An 86‐year‐old man was presented to the emergency department with an acute‐onset severe, throbbing headache and vision changes. He reported intermittent pain in the left scalp for the past two days in the temporal region and new‐onset blurry vision without the occurrence of preceding head trauma. He was prescribed with oral analgesics, but the medications were found to be ineffective. He reported a fever of 38.7°C. There were no features of inflammatory arthritis, morning stiffness, myalgias, jaw claudication or limb claudication.
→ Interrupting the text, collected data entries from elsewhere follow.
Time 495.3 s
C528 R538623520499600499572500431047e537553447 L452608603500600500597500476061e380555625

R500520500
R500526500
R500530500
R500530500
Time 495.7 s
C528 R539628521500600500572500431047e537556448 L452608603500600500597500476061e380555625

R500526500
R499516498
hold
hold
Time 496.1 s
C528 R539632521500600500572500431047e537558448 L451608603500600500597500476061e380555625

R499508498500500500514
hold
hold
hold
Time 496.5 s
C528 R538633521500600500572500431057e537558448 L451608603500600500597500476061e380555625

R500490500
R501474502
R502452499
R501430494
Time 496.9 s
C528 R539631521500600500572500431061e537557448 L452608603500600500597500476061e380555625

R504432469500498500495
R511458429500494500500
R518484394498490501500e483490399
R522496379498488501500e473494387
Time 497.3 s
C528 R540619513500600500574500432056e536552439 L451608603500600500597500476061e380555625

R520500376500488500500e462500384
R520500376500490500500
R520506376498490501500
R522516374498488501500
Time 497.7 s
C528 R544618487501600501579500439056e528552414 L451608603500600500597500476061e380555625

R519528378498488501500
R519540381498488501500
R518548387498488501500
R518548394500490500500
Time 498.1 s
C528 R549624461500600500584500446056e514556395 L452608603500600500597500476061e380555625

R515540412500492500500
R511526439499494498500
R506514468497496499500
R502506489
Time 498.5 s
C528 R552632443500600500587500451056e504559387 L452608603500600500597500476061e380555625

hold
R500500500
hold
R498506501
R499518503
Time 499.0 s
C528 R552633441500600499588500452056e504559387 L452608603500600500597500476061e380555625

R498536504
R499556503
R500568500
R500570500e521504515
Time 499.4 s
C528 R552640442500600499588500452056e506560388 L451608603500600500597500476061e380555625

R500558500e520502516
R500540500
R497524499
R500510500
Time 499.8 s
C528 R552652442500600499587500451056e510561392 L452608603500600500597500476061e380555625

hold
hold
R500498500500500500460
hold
Which of the following method should be adopted?
High dose corticosteroids
Performing a lumbar puncture
Assessment of peripheral blood cultures
All of these
Herpes zoster opthalmicus (HZO) is a common infection caused by reactivation of varicella-zoster virus (VZV) in the ophthalmic division of the trigeminal nerve. The incidence of HZO is 104.6 per 100 000 person‐years.
The patient reported a history of seropositive rheumatoid arthritis (RA) on longstanding sulfasalazine. He had not pursued any age‐appropriate vaccinations due to nausea secondary to the influenza vaccination many years prior.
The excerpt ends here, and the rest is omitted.